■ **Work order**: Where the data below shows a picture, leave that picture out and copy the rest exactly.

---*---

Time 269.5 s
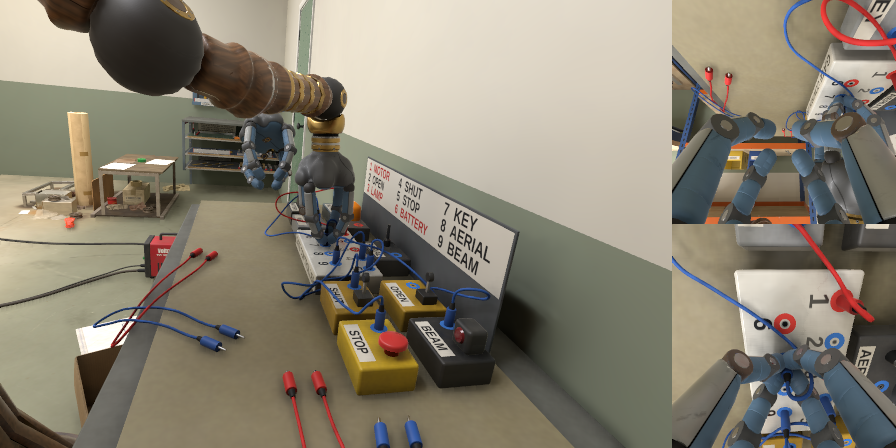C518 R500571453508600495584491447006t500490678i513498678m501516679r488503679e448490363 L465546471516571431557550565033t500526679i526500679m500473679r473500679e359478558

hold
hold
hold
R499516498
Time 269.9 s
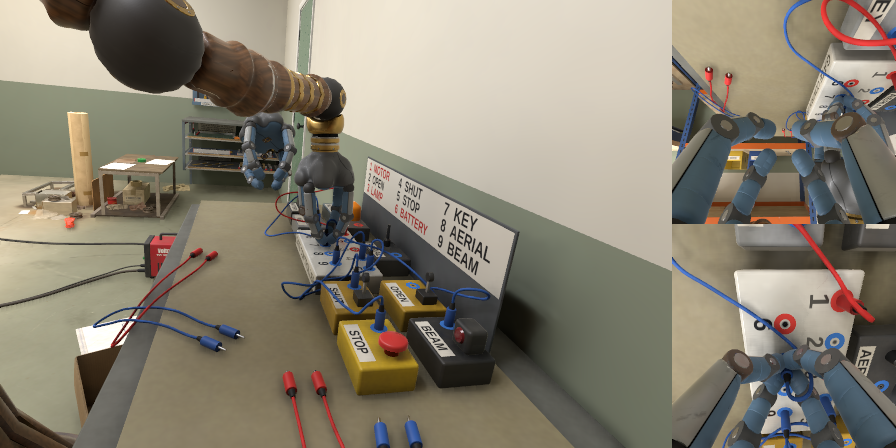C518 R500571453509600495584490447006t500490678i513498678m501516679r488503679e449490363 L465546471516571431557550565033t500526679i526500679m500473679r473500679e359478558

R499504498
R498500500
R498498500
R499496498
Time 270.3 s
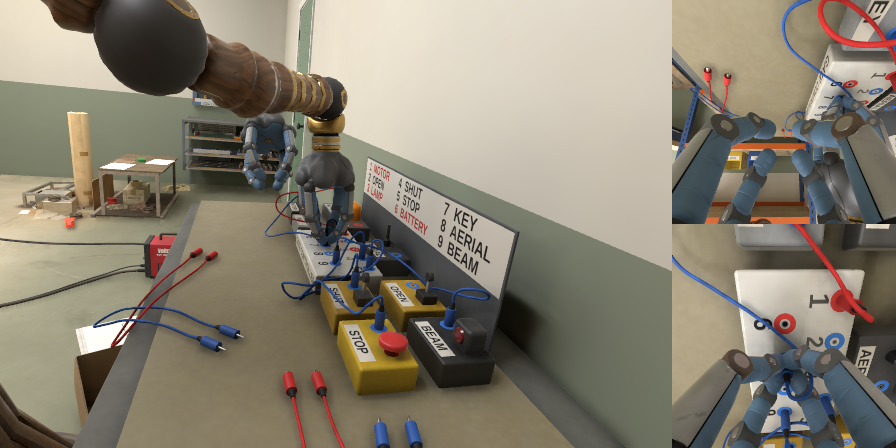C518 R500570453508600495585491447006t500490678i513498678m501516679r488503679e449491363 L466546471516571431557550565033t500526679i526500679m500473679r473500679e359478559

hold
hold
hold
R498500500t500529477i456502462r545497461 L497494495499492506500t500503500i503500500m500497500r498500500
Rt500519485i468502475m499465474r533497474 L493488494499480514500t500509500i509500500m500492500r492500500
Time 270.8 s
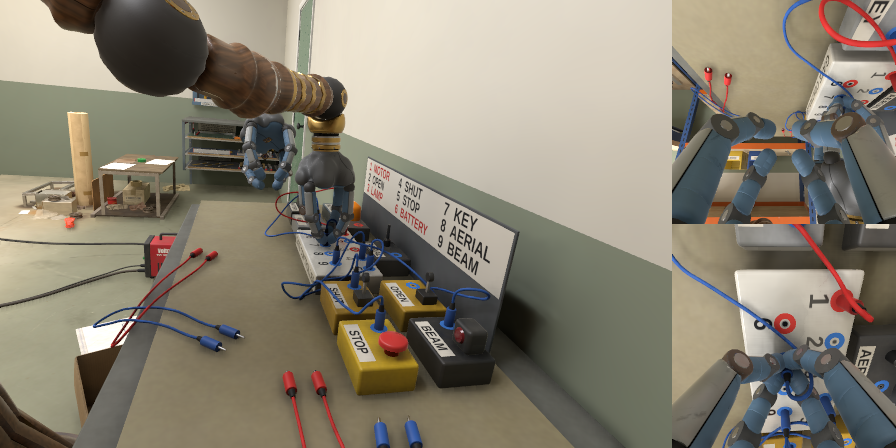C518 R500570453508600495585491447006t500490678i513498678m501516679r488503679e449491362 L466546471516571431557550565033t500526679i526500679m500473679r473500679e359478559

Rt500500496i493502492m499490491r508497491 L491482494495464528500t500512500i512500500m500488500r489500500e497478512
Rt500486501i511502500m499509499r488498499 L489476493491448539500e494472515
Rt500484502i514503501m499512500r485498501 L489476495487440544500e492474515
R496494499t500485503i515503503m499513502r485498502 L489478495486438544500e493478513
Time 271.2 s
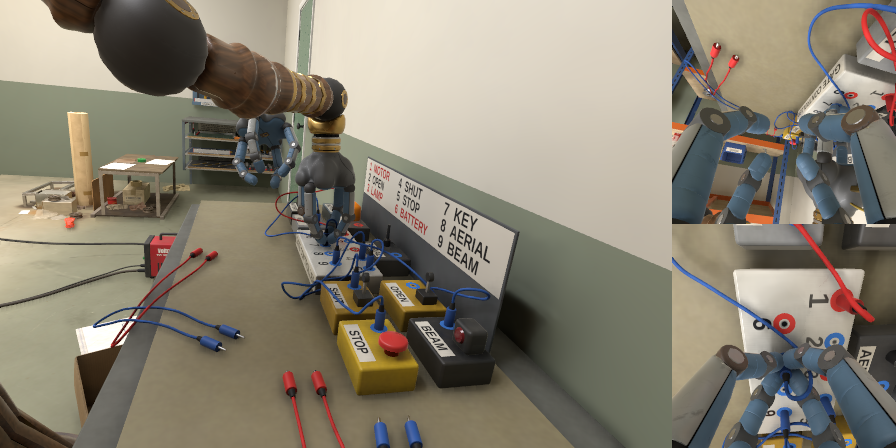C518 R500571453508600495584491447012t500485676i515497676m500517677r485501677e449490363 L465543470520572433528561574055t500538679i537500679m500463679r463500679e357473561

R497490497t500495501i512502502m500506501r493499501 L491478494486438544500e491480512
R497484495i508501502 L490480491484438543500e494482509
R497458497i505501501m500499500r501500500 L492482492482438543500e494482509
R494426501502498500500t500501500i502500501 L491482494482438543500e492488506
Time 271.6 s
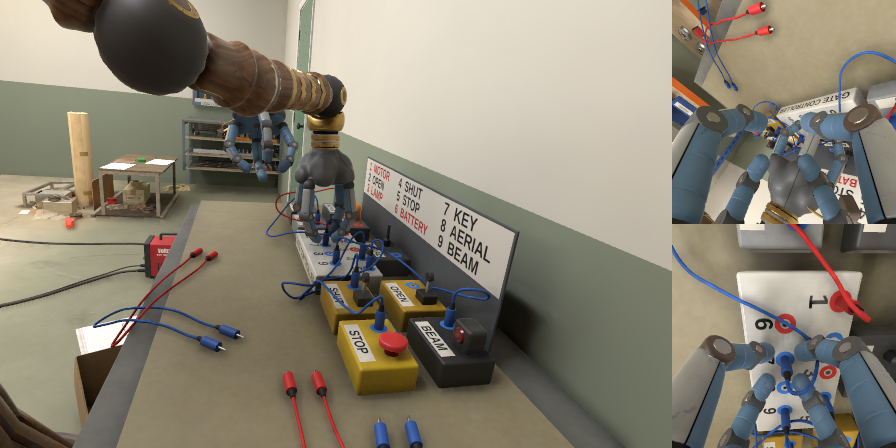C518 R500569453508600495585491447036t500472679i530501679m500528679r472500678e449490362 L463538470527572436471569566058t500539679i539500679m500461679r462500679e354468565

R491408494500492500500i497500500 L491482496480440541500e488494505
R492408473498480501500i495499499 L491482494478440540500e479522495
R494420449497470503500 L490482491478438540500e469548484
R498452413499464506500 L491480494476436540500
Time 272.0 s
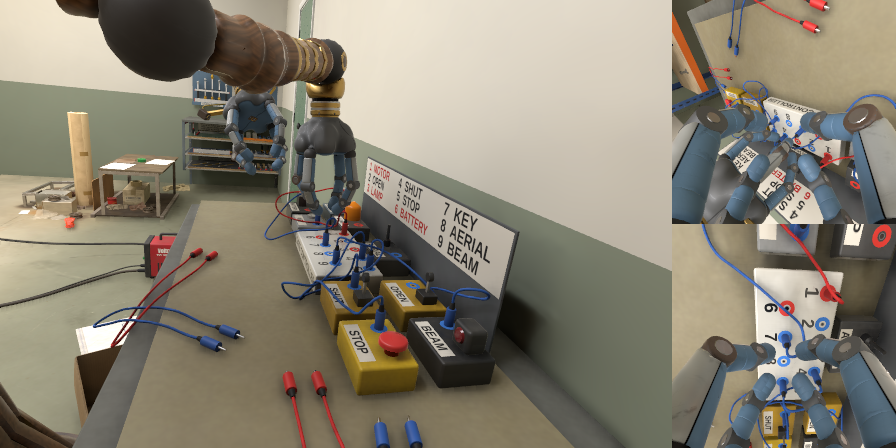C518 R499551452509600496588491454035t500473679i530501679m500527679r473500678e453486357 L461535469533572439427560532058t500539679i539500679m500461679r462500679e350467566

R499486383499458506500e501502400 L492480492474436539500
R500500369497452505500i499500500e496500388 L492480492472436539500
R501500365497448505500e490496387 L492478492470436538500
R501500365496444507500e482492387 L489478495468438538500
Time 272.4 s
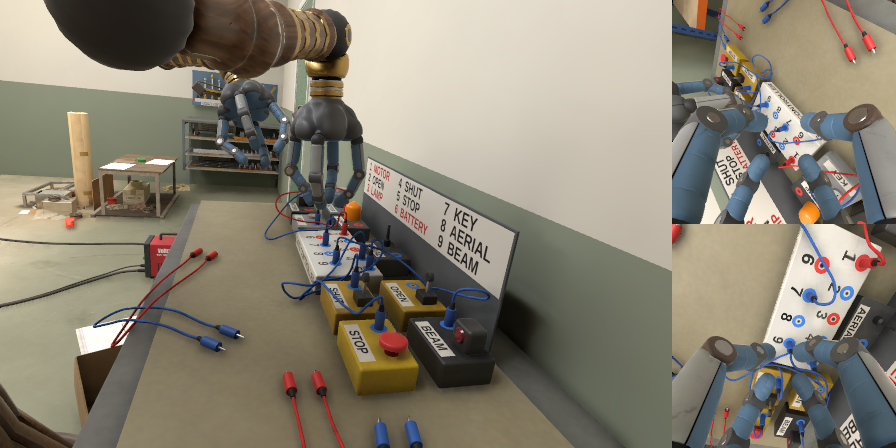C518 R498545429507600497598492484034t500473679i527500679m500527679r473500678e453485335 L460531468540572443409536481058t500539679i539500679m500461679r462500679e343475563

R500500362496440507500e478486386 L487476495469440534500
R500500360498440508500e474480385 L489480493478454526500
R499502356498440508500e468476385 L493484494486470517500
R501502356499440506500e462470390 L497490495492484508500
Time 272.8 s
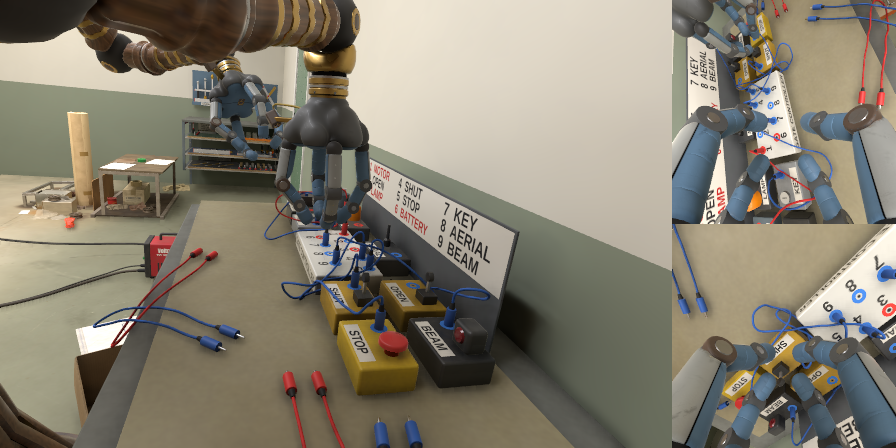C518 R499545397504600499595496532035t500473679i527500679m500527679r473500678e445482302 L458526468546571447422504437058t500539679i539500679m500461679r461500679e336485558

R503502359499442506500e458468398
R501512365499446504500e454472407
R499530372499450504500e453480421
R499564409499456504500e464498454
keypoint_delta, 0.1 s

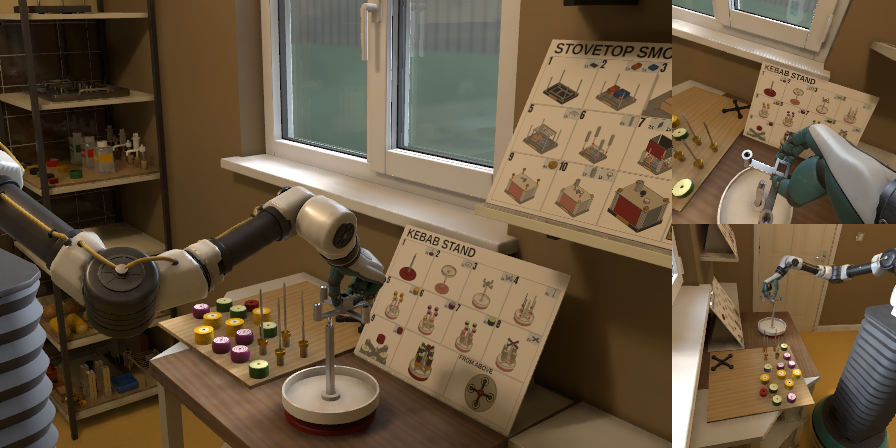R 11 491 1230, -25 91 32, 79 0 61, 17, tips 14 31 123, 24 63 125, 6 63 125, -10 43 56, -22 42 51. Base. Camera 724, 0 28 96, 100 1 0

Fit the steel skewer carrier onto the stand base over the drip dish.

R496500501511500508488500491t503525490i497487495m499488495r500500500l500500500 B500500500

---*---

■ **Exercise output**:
Time 269.5 s
C518 R500571453508600495584491447006t500490678i513498678m501516679r488503679e448490363 L465546471516571431557550565033t500526679i526500679m500473679r473500679e359478558

hold
hold
hold
R499516498
Time 269.9 s
C518 R500571453509600495584490447006t500490678i513498678m501516679r488503679e449490363 L465546471516571431557550565033t500526679i526500679m500473679r473500679e359478558

R499504498
R498500500
R498498500
R499496498
Time 270.3 s
C518 R500570453508600495585491447006t500490678i513498678m501516679r488503679e449491363 L466546471516571431557550565033t500526679i526500679m500473679r473500679e359478559

hold
hold
hold
R498500500t500529477i456502462r545497461 L497494495499492506500t500503500i503500500m500497500r498500500
Rt500519485i468502475m499465474r533497474 L493488494499480514500t500509500i509500500m500492500r492500500
Time 270.8 s
C518 R500570453508600495585491447006t500490678i513498678m501516679r488503679e449491362 L466546471516571431557550565033t500526679i526500679m500473679r473500679e359478559

Rt500500496i493502492m499490491r508497491 L491482494495464528500t500512500i512500500m500488500r489500500e497478512
Rt500486501i511502500m499509499r488498499 L489476493491448539500e494472515
Rt500484502i514503501m499512500r485498501 L489476495487440544500e492474515
R496494499t500485503i515503503m499513502r485498502 L489478495486438544500e493478513
Time 271.2 s
C518 R500571453508600495584491447012t500485676i515497676m500517677r485501677e449490363 L465543470520572433528561574055t500538679i537500679m500463679r463500679e357473561

R497490497t500495501i512502502m500506501r493499501 L491478494486438544500e491480512
R497484495i508501502 L490480491484438543500e494482509
R497458497i505501501m500499500r501500500 L492482492482438543500e494482509
R494426501502498500500t500501500i502500501 L491482494482438543500e492488506
Time 271.6 s
C518 R500569453508600495585491447036t500472679i530501679m500528679r472500678e449490362 L463538470527572436471569566058t500539679i539500679m500461679r462500679e354468565

R491408494500492500500i497500500 L491482496480440541500e488494505
R492408473498480501500i495499499 L491482494478440540500e479522495
R494420449497470503500 L490482491478438540500e469548484
R498452413499464506500 L491480494476436540500
Time 272.0 s
C518 R499551452509600496588491454035t500473679i530501679m500527679r473500678e453486357 L461535469533572439427560532058t500539679i539500679m500461679r462500679e350467566

R499486383499458506500e501502400 L492480492474436539500
R500500369497452505500i499500500e496500388 L492480492472436539500
R501500365497448505500e490496387 L492478492470436538500
R501500365496444507500e482492387 L489478495468438538500
Time 272.4 s
C518 R498545429507600497598492484034t500473679i527500679m500527679r473500678e453485335 L460531468540572443409536481058t500539679i539500679m500461679r462500679e343475563

R500500362496440507500e478486386 L487476495469440534500
R500500360498440508500e474480385 L489480493478454526500
R499502356498440508500e468476385 L493484494486470517500
R501502356499440506500e462470390 L497490495492484508500
Time 272.8 s
C518 R499545397504600499595496532035t500473679i527500679m500527679r473500678e445482302 L458526468546571447422504437058t500539679i539500679m500461679r461500679e336485558

R503502359499442506500e458468398
R501512365499446504500e454472407
R499530372499450504500e453480421
R499564409499456504500e464498454
keypoint_delta, 0.1 s

R 11 491 1230, -25 91 32, 79 0 61, 17, tips 14 31 123, 24 63 125, 6 63 125, -10 43 56, -22 42 51. Base. Camera 724, 0 28 96, 100 1 0

Fit the steel skewer carrier onto the stand base over the drip dish.

R496500501511500508488500491t503525490i497487495m499488495r500500500l500500500 B500500500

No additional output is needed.